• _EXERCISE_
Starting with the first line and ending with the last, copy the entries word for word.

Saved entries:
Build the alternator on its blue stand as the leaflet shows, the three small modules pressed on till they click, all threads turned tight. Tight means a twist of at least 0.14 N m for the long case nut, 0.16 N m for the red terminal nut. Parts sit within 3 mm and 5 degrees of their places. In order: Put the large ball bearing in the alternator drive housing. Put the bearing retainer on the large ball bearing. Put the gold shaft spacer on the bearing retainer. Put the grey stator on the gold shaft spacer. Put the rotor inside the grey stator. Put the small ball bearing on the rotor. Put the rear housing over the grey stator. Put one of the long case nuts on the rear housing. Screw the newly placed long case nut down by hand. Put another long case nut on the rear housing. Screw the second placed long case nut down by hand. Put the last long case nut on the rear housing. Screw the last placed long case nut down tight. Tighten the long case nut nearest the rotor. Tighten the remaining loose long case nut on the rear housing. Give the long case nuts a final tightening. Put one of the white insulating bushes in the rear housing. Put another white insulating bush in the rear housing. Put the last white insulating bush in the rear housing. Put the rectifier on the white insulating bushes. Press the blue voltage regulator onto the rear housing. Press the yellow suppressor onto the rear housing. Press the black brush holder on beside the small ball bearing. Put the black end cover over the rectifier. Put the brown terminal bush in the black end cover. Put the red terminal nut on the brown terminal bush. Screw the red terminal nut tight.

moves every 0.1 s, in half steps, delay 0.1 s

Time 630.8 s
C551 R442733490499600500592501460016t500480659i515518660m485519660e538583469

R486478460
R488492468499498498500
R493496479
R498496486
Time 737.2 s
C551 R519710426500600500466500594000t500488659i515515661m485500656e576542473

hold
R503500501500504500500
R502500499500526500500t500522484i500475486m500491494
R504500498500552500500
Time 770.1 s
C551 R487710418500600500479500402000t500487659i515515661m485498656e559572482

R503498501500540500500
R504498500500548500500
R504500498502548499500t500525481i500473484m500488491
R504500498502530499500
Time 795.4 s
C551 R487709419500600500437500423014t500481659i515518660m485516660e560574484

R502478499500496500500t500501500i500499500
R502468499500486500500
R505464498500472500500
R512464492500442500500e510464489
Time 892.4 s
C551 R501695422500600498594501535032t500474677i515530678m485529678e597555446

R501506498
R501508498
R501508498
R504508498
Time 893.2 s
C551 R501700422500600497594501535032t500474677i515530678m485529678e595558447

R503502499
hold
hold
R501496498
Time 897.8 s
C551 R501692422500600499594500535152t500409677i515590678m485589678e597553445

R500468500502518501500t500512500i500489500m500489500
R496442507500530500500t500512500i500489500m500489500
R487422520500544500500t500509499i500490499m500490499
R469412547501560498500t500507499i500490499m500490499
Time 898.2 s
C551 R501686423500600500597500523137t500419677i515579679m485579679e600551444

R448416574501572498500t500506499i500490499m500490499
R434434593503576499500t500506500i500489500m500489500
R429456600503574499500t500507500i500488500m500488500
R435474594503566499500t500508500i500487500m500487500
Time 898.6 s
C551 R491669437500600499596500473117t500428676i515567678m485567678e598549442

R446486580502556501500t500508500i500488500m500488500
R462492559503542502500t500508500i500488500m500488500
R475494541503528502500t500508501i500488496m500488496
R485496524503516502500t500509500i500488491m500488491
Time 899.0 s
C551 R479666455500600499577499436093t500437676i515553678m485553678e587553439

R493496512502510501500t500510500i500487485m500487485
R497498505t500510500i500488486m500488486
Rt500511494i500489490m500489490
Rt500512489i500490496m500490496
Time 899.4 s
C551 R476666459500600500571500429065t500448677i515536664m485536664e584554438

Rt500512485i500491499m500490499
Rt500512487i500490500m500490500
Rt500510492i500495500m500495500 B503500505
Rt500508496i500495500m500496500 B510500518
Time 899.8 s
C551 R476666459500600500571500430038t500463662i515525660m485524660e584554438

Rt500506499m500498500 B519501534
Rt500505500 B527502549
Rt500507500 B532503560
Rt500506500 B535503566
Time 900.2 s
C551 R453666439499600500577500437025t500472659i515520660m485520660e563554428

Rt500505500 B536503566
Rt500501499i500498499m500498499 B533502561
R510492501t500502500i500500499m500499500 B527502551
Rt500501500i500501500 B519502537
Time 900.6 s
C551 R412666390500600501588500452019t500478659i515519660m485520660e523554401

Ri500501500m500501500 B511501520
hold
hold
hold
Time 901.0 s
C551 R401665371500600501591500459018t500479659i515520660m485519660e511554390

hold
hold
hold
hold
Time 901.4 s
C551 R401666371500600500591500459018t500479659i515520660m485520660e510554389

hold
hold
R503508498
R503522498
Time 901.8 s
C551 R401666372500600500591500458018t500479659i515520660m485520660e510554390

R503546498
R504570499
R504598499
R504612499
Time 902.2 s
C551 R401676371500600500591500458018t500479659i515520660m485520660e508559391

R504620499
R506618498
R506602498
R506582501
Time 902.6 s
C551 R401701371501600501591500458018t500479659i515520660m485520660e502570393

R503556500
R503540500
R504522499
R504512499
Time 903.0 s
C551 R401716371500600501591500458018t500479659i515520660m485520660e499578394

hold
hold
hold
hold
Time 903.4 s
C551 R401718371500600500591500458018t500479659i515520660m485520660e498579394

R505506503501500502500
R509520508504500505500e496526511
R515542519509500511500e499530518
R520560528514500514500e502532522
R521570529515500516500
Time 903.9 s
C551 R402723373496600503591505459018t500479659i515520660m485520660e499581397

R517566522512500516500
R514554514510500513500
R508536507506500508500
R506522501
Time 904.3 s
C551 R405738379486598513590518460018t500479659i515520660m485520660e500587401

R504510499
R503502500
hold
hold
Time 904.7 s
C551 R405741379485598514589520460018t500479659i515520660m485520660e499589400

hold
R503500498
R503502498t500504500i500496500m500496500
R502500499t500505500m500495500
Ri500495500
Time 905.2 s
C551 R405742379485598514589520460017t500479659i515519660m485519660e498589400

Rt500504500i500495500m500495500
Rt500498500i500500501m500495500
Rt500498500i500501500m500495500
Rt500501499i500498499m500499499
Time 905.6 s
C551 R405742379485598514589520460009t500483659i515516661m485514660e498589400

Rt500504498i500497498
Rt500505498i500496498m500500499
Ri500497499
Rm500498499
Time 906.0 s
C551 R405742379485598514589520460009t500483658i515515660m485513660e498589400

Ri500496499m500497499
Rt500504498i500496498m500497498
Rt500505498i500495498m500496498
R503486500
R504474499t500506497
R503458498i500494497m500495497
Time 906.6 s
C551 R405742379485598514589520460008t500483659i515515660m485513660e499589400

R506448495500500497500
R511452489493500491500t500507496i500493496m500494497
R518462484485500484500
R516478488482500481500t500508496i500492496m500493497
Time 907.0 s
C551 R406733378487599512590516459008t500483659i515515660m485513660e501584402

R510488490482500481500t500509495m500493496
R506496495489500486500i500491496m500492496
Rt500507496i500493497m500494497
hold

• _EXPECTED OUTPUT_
Build the alternator on its blue stand as the leaflet shows, the three small modules pressed on till they click, all threads turned tight. Tight means a twist of at least 0.14 N m for the long case nut, 0.16 N m for the red terminal nut. Parts sit within 3 mm and 5 degrees of their places. In order: Put the large ball bearing in the alternator drive housing. Put the bearing retainer on the large ball bearing. Put the gold shaft spacer on the bearing retainer. Put the grey stator on the gold shaft spacer. Put the rotor inside the grey stator. Put the small ball bearing on the rotor. Put the rear housing over the grey stator. Put one of the long case nuts on the rear housing. Screw the newly placed long case nut down by hand. Put another long case nut on the rear housing. Screw the second placed long case nut down by hand. Put the last long case nut on the rear housing. Screw the last placed long case nut down tight. Tighten the long case nut nearest the rotor. Tighten the remaining loose long case nut on the rear housing. Give the long case nuts a final tightening. Put one of the white insulating bushes in the rear housing. Put another white insulating bush in the rear housing. Put the last white insulating bush in the rear housing. Put the rectifier on the white insulating bushes. Press the blue voltage regulator onto the rear housing. Press the yellow suppressor onto the rear housing. Press the black brush holder on beside the small ball bearing. Put the black end cover over the rectifier. Put the brown terminal bush in the black end cover. Put the red terminal nut on the brown terminal bush. Screw the red terminal nut tight.

moves every 0.1 s, in half steps, delay 0.1 s

Time 630.8 s
C551 R442733490499600500592501460016t500480659i515518660m485519660e538583469

R486478460
R488492468499498498500
R493496479
R498496486
Time 737.2 s
C551 R519710426500600500466500594000t500488659i515515661m485500656e576542473

hold
R503500501500504500500
R502500499500526500500t500522484i500475486m500491494
R504500498500552500500
Time 770.1 s
C551 R487710418500600500479500402000t500487659i515515661m485498656e559572482

R503498501500540500500
R504498500500548500500
R504500498502548499500t500525481i500473484m500488491
R504500498502530499500
Time 795.4 s
C551 R487709419500600500437500423014t500481659i515518660m485516660e560574484

R502478499500496500500t500501500i500499500
R502468499500486500500
R505464498500472500500
R512464492500442500500e510464489
Time 892.4 s
C551 R501695422500600498594501535032t500474677i515530678m485529678e597555446

R501506498
R501508498
R501508498
R504508498
Time 893.2 s
C551 R501700422500600497594501535032t500474677i515530678m485529678e595558447

R503502499
hold
hold
R501496498
Time 897.8 s
C551 R501692422500600499594500535152t500409677i515590678m485589678e597553445

R500468500502518501500t500512500i500489500m500489500
R496442507500530500500t500512500i500489500m500489500
R487422520500544500500t500509499i500490499m500490499
R469412547501560498500t500507499i500490499m500490499
Time 898.2 s
C551 R501686423500600500597500523137t500419677i515579679m485579679e600551444

R448416574501572498500t500506499i500490499m500490499
R434434593503576499500t500506500i500489500m500489500
R429456600503574499500t500507500i500488500m500488500
R435474594503566499500t500508500i500487500m500487500
Time 898.6 s
C551 R491669437500600499596500473117t500428676i515567678m485567678e598549442

R446486580502556501500t500508500i500488500m500488500
R462492559503542502500t500508500i500488500m500488500
R475494541503528502500t500508501i500488496m500488496
R485496524503516502500t500509500i500488491m500488491
Time 899.0 s
C551 R479666455500600499577499436093t500437676i515553678m485553678e587553439

R493496512502510501500t500510500i500487485m500487485
R497498505t500510500i500488486m500488486
Rt500511494i500489490m500489490
Rt500512489i500490496m500490496
Time 899.4 s
C551 R476666459500600500571500429065t500448677i515536664m485536664e584554438

Rt500512485i500491499m500490499
Rt500512487i500490500m500490500
Rt500510492i500495500m500495500 B503500505
Rt500508496i500495500m500496500 B510500518
Time 899.8 s
C551 R476666459500600500571500430038t500463662i515525660m485524660e584554438

Rt500506499m500498500 B519501534
Rt500505500 B527502549
Rt500507500 B532503560
Rt500506500 B535503566
Time 900.2 s
C551 R453666439499600500577500437025t500472659i515520660m485520660e563554428

Rt500505500 B536503566
Rt500501499i500498499m500498499 B533502561
R510492501t500502500i500500499m500499500 B527502551
Rt500501500i500501500 B519502537
Time 900.6 s
C551 R412666390500600501588500452019t500478659i515519660m485520660e523554401

Ri500501500m500501500 B511501520
hold
hold
hold
Time 901.0 s
C551 R401665371500600501591500459018t500479659i515520660m485519660e511554390

hold
hold
hold
hold
Time 901.4 s
C551 R401666371500600500591500459018t500479659i515520660m485520660e510554389

hold
hold
R503508498
R503522498
Time 901.8 s
C551 R401666372500600500591500458018t500479659i515520660m485520660e510554390

R503546498
R504570499
R504598499
R504612499
Time 902.2 s
C551 R401676371500600500591500458018t500479659i515520660m485520660e508559391

R504620499
R506618498
R506602498
R506582501
Time 902.6 s
C551 R401701371501600501591500458018t500479659i515520660m485520660e502570393

R503556500
R503540500
R504522499
R504512499
Time 903.0 s
C551 R401716371500600501591500458018t500479659i515520660m485520660e499578394

hold
hold
hold
hold
Time 903.4 s
C551 R401718371500600500591500458018t500479659i515520660m485520660e498579394

R505506503501500502500
R509520508504500505500e496526511
R515542519509500511500e499530518
R520560528514500514500e502532522
R521570529515500516500
Time 903.9 s
C551 R402723373496600503591505459018t500479659i515520660m485520660e499581397

R517566522512500516500
R514554514510500513500
R508536507506500508500
R506522501
Time 904.3 s
C551 R405738379486598513590518460018t500479659i515520660m485520660e500587401

R504510499
R503502500
hold
hold
Time 904.7 s
C551 R405741379485598514589520460018t500479659i515520660m485520660e499589400

hold
R503500498
R503502498t500504500i500496500m500496500
R502500499t500505500m500495500
Ri500495500
Time 905.2 s
C551 R405742379485598514589520460017t500479659i515519660m485519660e498589400

Rt500504500i500495500m500495500
Rt500498500i500500501m500495500
Rt500498500i500501500m500495500
Rt500501499i500498499m500499499
Time 905.6 s
C551 R405742379485598514589520460009t500483659i515516661m485514660e498589400

Rt500504498i500497498
Rt500505498i500496498m500500499
Ri500497499
Rm500498499
Time 906.0 s
C551 R405742379485598514589520460009t500483658i515515660m485513660e498589400

Ri500496499m500497499
Rt500504498i500496498m500497498
Rt500505498i500495498m500496498
R503486500
R504474499t500506497
R503458498i500494497m500495497
Time 906.6 s
C551 R405742379485598514589520460008t500483659i515515660m485513660e499589400

R506448495500500497500
R511452489493500491500t500507496i500493496m500494497
R518462484485500484500
R516478488482500481500t500508496i500492496m500493497
Time 907.0 s
C551 R406733378487599512590516459008t500483659i515515660m485513660e501584402

R510488490482500481500t500509495m500493496
R506496495489500486500i500491496m500492496
Rt500507496i500493497m500494497
hold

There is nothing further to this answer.